Tuesday, November 27, 2007

Annapolis is not Munich

Let's get serious. The Annapolis conference will not accomplish its stated purpose (although it may have benefits that no one now wants to discuss publicly) but it is not Munich. Here are six reasons why:
1. Israel is the strongest military power in the Mideast. No one else comes close.
2. Israel, with the support of the United States, two months ago pulled off a stealth raid on some sort of facility of in Syria. (Would Neville Chamberlain have helped the Czechs bomb a German munitions plant in 1938?)
3. Yet Syria is still attending the conference. That must make for interesting conversation in the men's room.
4. Despite the public posturing (Arab leaders assume if they are photographed shaking Olmert's hand, they will wind up like Anwar Sadat), who do the Saudis and the Gulf States fear the most?
a) Israel's nuclear weapons
b) the US Navy
c) a nuclear armed Iran.

5. Israel and the faction of the PLO of which Abbas is, for the moment, the nominal leader, have agreed to agree. Ho hum. No one- not Condi Rice nor George Bush nor Olmert nor any of the Quartet, the Arabs, or Abbas- expect any results. The can has merely been kicked down the road. Given the alternatives, that is not a bad option.

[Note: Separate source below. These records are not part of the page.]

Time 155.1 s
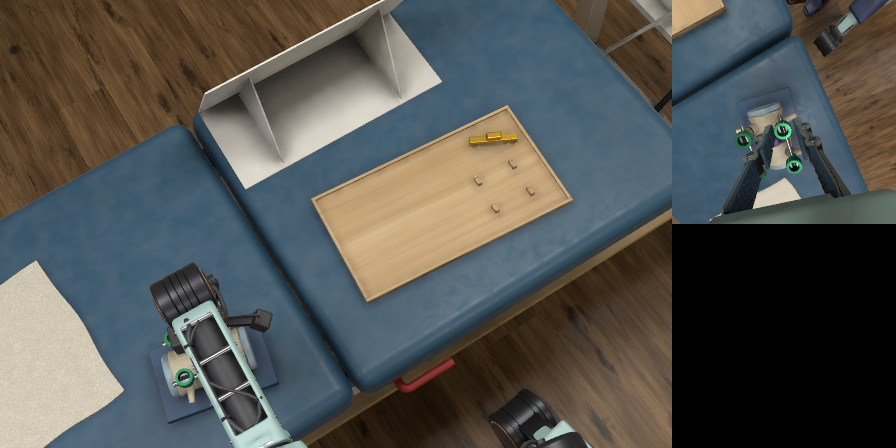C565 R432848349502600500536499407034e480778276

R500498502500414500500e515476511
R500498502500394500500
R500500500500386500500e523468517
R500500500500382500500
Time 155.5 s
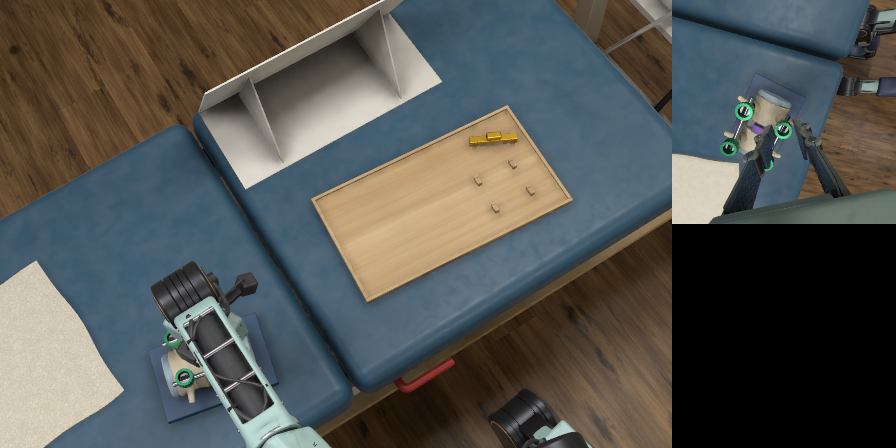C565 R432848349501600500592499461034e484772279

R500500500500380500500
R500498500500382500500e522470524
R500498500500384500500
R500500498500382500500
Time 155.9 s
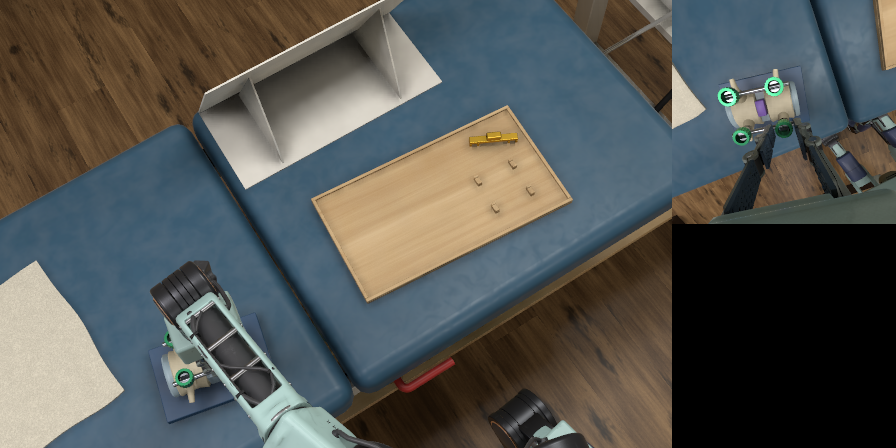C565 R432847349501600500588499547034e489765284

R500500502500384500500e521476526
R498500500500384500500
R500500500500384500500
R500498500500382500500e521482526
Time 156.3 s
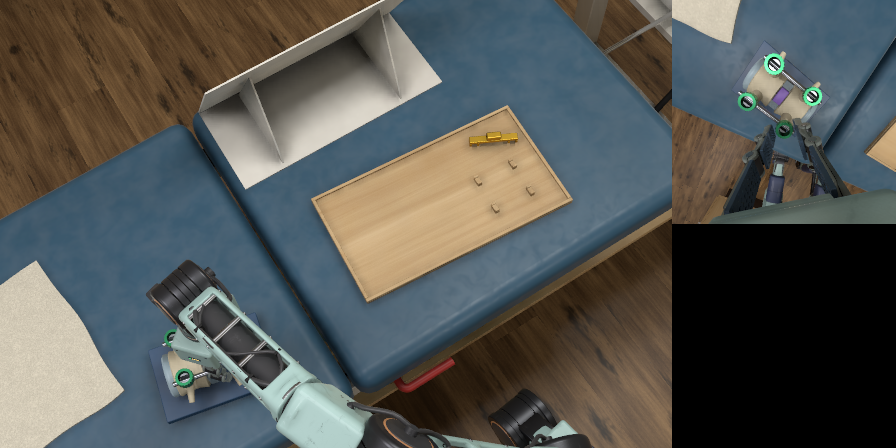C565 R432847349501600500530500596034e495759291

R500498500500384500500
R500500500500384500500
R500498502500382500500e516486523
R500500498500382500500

Abbas is in the same situation that Arafat was. One can debate whether he can control the Palestinian groups who send splodeydopes to Tel Aviv discos, but chooses not to; or whether he really wants peace but can not control the "militants". It makes no difference. What stops Palestinian terror is good Israeli intelligence, police work, and the IDF. Abbas is irrelevant.

6. What's the point of Annapolis? Maybe it is just feel- good photo ops. Maybe it is a wish that talking can't do any harm and may do some good.
Maybe it is about more than Israel and the Palestinians. See #4 above.

I heard a couple of talk radio callers today suggest that Olmert be replaced with Netanyahu. I don't like Olmert either, but I get pissed when the French or Germans try to tell Americans who we should elect as President.

There is a story that President Reagan decided not to attend Andropov's funeral when he was told he would not be allowed to dance on the grave. Olmert has been in politics long enough that he probably does not care that the Arabs will not shake his hand. Yet if I were Olmert, or George Bush, I would like to shake Assad's hand, look him in the eyes, grin, and squeeze just a little harder.